Interlude: Differential k-forms

The term differential \(1\)-form ominously implies it is part of a larger structure. In this section, we will provide blatantly formal definitions, then provide intuition. The formal subsection is designed to show that differential geometry is fundamentally different from your calculus homework (i.e. Please stop using the (differential-geometry) tag for questions that don’t apply to that level of generality). The formal subsection should, therefore, be skipped at the first hint of confusion.

Formal

Let \(M\) be a smooth manifold. We shall denote the space of smooth sections on the vector bundle \(\xi\) by \(\Gamma(\xi)\).

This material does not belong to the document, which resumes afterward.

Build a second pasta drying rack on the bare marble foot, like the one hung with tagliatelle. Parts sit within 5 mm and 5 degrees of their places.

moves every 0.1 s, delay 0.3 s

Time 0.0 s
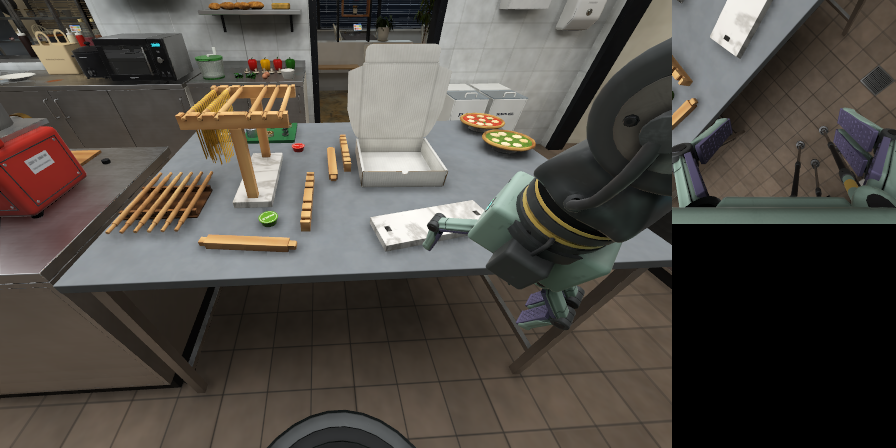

Define \(\Gamma(\Lambda\,T^\vee M)\) to be the quotient algebra of the free algebra on \(\Gamma(T^\vee M)\) by the ideal generated by elements of the form \(\alpha\otimes\alpha\). In other words, $$\Gamma(\Lambda\,T^\vee M)=\left(\bigoplus_{k=0}^\infty(\Gamma(T^\vee M))^{\otimes k}\right)/\left<\alpha\otimes\alpha\vert \alpha\in\Gamma(T^\vee M)\right>.$$ We shall denote the product in \(\Gamma(\Lambda\,T^\vee M)\) by \(\wedge\).

We may now define differential forms as elements of \(\Gamma(\Lambda\,T^\vee M)\), and a differential \(k\)-form is simply an element of the subalgebra $$\Gamma(\Lambda^k\,T^\vee M)=(\Gamma(T^\vee M))^{\otimes k}/(\left<\alpha\otimes\alpha\vert \alpha\in\Gamma(T^\vee M)\right>\cap (\Gamma(T^\vee M))^{\otimes k}).$$ It should be noted that \(\Gamma(\Lambda^0\,T^\vee M)=C^\infty(M)\).

We define the exterior derivative \(\mathrm{d}\) as the unique \(\mathbb{R}\)-linear map \(\mathrm{d}:\Gamma(\Lambda\,T^\vee M)\to\Gamma(\Lambda\,T^\vee M)\) such that

  • If \(\alpha\) is a \(k\)-form, then \(\mathrm{d}\alpha\) is a \((k+1)\)-form.
  • If \(f\in C^\infty(M)\), then \(\mathrm{d}f_p(X_p)=X_p(f)\) for all tangent vectors \(X_p\in T_pM\).
  • If \(\alpha\) is a \(k\)-form and \(\beta\) is another differential form, then \(\mathrm{d}(\alpha\wedge\beta)=\mathrm{d}\alpha\wedge\beta+(-1)^k\alpha\wedge\mathrm{d}\beta\).
  • For all differential forms \(\alpha\), \(\mathrm{d}(\mathrm{d}\alpha)=0\).

Informal

Let’s take this step by step, and stay in \(\mathbb{R}^n\). We introduce a “wedge product” \(\wedge\) to extend the space of differential \(1\)-forms. A \(0\)-form is just a smooth function, and for \(f\in C^\infty(\mathbb{R}^n)\) and a differential form \(\alpha\), \(f\wedge\alpha=f\alpha\). If \(\alpha\) and \(\beta\) are distinct \(1\)-forms, then \(\alpha\wedge\beta\) is a \(2\)-form. If \(\gamma\) is yet another distinct \(1\)-form, then \(\alpha\wedge\beta\wedge\gamma\) is a \(3\)-form. If {\({\alpha^i}\)} is a set of \(k\) distinct \(1\)-forms, then \(\alpha^1\wedge\alpha^2\wedge\cdots\wedge\alpha^k\) is a \(k\)-form. However, \(0\wedge\alpha=0\) and \(\alpha\wedge\alpha=0\) for all \(1\)-forms \(\alpha\).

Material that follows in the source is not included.